Monday, March 23, 2009

Proprietary Games

If you were following on the PPUG @ CubeSpace list, you might have seen where I suggested the games might be delivered by armored car direct from skunkworks, and loaded to DVD juke boxes, no copies made, binaries only, bootable on shop VMs (customers don't wait for bootup, if the game is already cached in the queue someplace, as more popular games will be).

This isn't to say all the CSN flagships even have a DVD juke box, nor have I anything against open source games (on the contrary). It's just that if a shop such as Valve, of HalfLife 2 fame, wants to bootstrap as closed source, you won't hear me grumping in the background.

In the ideal shop, every game could work with every bonus packet from every vendor, and for any worthy cause on the menu. Every permutation of vendor, game, cause would be equally accessible.

At least that's ideal in a simplistic sense.

In practice, some games will exploit a vendor's mythos (namespace), trademarked characters or whatever (e.g. Keebler Elves... Tony the Tiger), and you'll get to play if you buy the right mechandise to get started.

Check current vendor websites for more examples (usually minus the socially responsible piece, CSN still in the early stages).

Even with the bonus packet coming from the vendor through the point of sale, the donation to worthy causes is by the individual, the customer player, not the vendor, at least up to a point where you're considered a branded hero for that vendor, going the last mile for Mars, General Mills, Starbucks or whatever -- get a trophy for your collection? Some of those games are pretty hard to beat at the hardest levels [I suck at a lot of 'em -- CMO].

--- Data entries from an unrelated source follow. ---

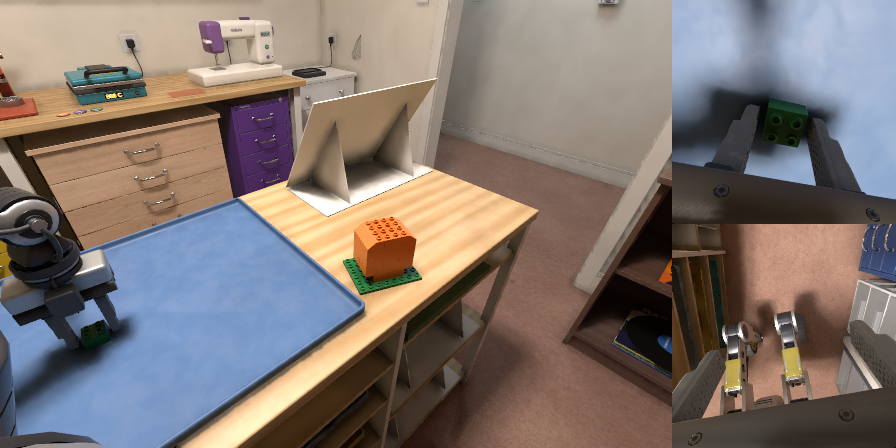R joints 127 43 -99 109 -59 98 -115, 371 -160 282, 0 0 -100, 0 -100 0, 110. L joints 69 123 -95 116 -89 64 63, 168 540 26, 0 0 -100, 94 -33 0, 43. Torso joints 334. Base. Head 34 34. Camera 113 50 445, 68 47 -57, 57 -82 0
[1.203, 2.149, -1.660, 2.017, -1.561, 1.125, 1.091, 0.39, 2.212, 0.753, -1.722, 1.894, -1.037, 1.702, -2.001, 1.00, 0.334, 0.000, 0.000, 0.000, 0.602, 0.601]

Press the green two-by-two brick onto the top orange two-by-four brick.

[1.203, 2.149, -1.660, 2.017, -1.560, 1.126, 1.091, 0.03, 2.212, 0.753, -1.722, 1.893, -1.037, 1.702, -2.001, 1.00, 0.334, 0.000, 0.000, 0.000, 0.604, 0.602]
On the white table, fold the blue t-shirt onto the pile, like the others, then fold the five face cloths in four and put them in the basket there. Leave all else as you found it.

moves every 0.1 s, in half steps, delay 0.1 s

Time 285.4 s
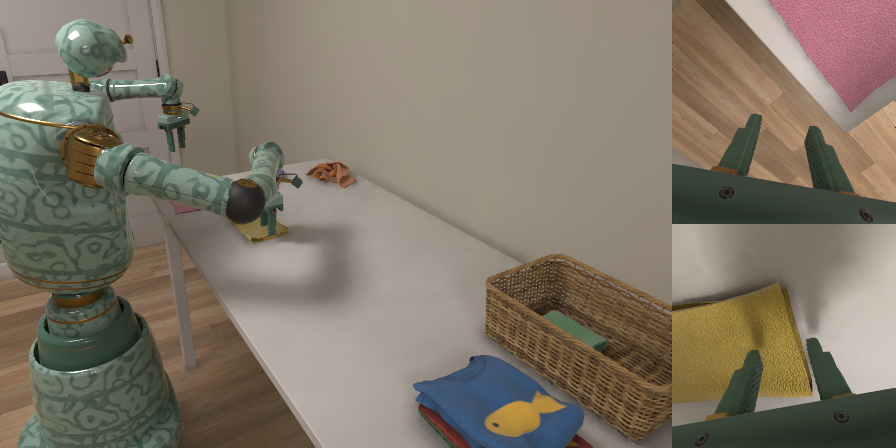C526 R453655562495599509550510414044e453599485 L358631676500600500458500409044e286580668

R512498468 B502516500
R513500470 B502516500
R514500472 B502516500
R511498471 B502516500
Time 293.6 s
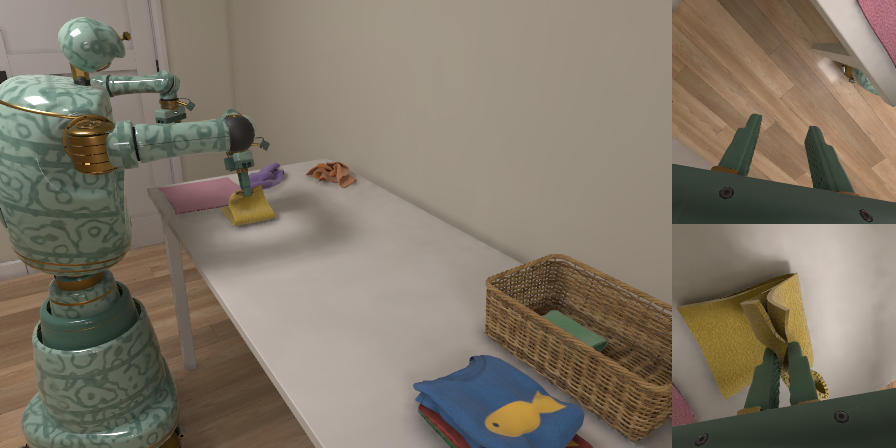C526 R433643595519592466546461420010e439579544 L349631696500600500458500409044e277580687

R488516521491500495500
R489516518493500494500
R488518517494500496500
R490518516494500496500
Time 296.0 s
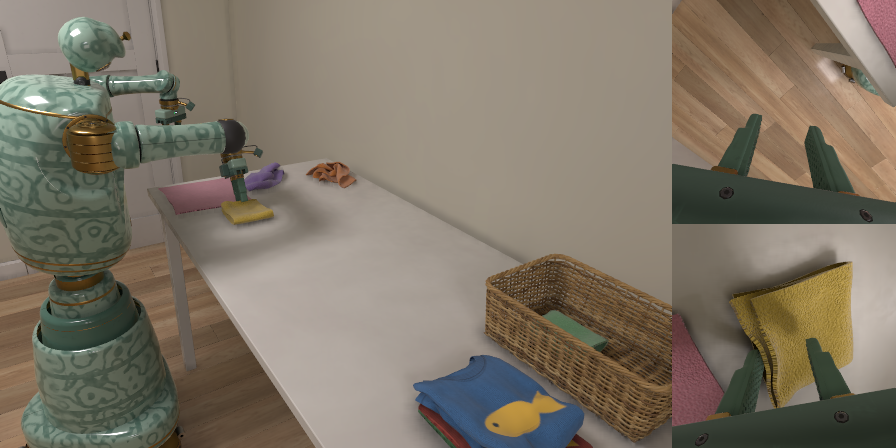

In practice, fine tuning the alchemy will be an ongoing challenge, as vendors map their stipulations, and game authors mandate their choice of outlet (much as artists might choose an exhibiting venue).

In terms of providing a trademark level of transparency, we think getting to view the circuits, how packets are switching and by what rules, should be somewhat open to customer inspection. The shop itself is a game engine of sorts, with a public API in addition to the more private ones available to authorized personnel.

Aggregate views need not be in real time, nor is anonymity at risk where promised in any well designed social networking framework.

Coffee shops needn't pander to every paranoia, but security and confidentiality remain legitimate concerns, worthy of ongoing focus and open source solutions.

The GNU environment wisely provides a lot of security-minded features, does not rely entirely on some "honor system" among hackers with skills, although ethics certainly matter.

Proprietary games may run in this context, but the plan is to keep such "black boxes" embedded within a more public commons, a shared space. Hiding all the internal workings simply "because we can" is not in and of itself a good reason for doing so. Customer loyalty stems from trust in the model, seeing it working.